Scritto dal premio Oscar Brian Helgeland (L.A. Confidential e Mystic River, niente male…) e basato sul bestseller del giornalista del Washington Post Rajiv Chandrasekaran, Imperial Life in the Emerald City: Inside Iraq's Green Zone (colpevolmente non tradotto in Italia), Green Zone arriva nella filmografia del regista inglese dopo il dittico spionistico The Bourne Supremacy e The Bourne Ultimatum e l'11 settembre di United 93: tutti e tre ritornano qui sia nello stile documentaristico (macchina a mano, montaggio mozzafiato, effetti di realismo speciale) che nella poetica (dare definizione, altra dai massmedia “giornalistici”, al vulnus geopolitico di questi nostri anni) e pure nell'ideologia, con qualche significativo slittamento.
Il primo è il ruolo della CIA: dopo averla bastonata con Bourne, Greengrass osserva come sia "bello avere un personaggio dell'Agenzia che sia una brava persona", ma c'è di più. La Cia, tramite il comandante della postazione di Baghdad Martin Brown (Brendan Gleeson, possente), vuole capire perché le armi di distruzione - poi ribattezzate di "distrazione" - di massa non si trovino, mentre l'agente della DIA del Pentagono Clark Poundstone (Greg Kinnear, perfetto uomo d'apparato bushista) insabbia, distorce e svia, complici i Berretti Verdi (Jason Isaacs) e una stampa a corto di verifica: Lawrie Dayne (Amy Ryan) del Wall Street Journal, che beve tutto e mette in pagina. Poi ci sono gli iracheni: il generale Al Rawi (Ygal Naor, con lo sguardo che uccide) rivendica all'esercito un ruolo di stabilizzazione nel dopo Saddam, mentre Freddy (Khalid Abdalla), una gamba lasciata in Iran, la volontà di fare in prima persona per il proprio Paese.

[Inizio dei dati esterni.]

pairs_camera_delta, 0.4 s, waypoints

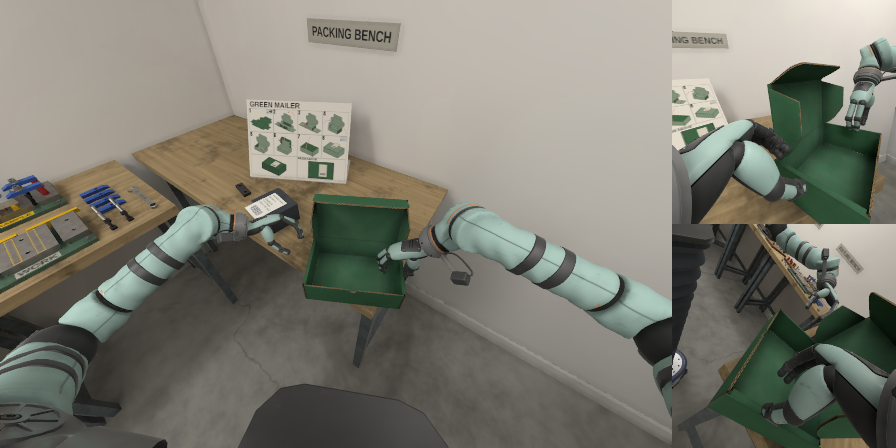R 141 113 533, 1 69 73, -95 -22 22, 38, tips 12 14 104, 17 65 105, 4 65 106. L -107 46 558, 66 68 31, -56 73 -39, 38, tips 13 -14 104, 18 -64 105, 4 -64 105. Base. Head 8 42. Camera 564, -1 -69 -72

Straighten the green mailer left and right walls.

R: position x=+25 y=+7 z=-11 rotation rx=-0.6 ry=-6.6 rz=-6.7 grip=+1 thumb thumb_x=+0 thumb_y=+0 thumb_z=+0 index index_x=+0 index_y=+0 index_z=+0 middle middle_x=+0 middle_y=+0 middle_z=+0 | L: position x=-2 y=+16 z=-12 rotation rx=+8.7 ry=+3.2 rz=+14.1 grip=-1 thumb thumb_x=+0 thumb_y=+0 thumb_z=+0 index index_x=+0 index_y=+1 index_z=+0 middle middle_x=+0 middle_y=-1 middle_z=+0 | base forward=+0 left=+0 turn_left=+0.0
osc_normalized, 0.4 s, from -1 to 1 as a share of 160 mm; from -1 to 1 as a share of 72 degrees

Tutti contro tutti, americani contro americani, iracheni contro iracheni, americani contro iracheni: in mezzo, il capo Roy Miller, chiamato dall'alto a trovare le armi chimiche e richiamato da se stesso a cercare la verità. Un luogotenente con il volto e la fisicità di Matt Damon, alla terza collaborazione con Greengrass dopo i due Bourne (la quarta in cantiere: focus sulla crisi finanziaria) e sulla (buona) strada di una carriera senza eguali a Hollywood.
Da un sito all'altro a bordo dell'Humwee, i suoi occhi rivelano che la Green Zone, i 10 km² protetti del comando USA e UK, è l'isola che (non) c'è nell'inferno: iracheno, ma a denominazione d'origine controllata statunitense. E Greengrass fa di tutto per dare credito alla sua testimonianza: reduci come attori e consulenti militari, location in Spagna, Marocco e Inghilterra “più vere della vera Baghdad”, tagli sul movimento e raffiche notturne che altro non sono che un nuovo, adrenalinico e civile tallonamento neorealistico. Non ci sono i buoni e i cattivi, ma la gelatina esplosiva che manda in frantumi la verità, quella che un editing di travolgente umanità cerca di ricomporre: senza escludere un solo spettatore, senza venire meno alla scabrosa legittimità del diritto internazionale. Tutti giù per terra: l'Iraq agli iracheni, e non c'è Green Zone che tenga.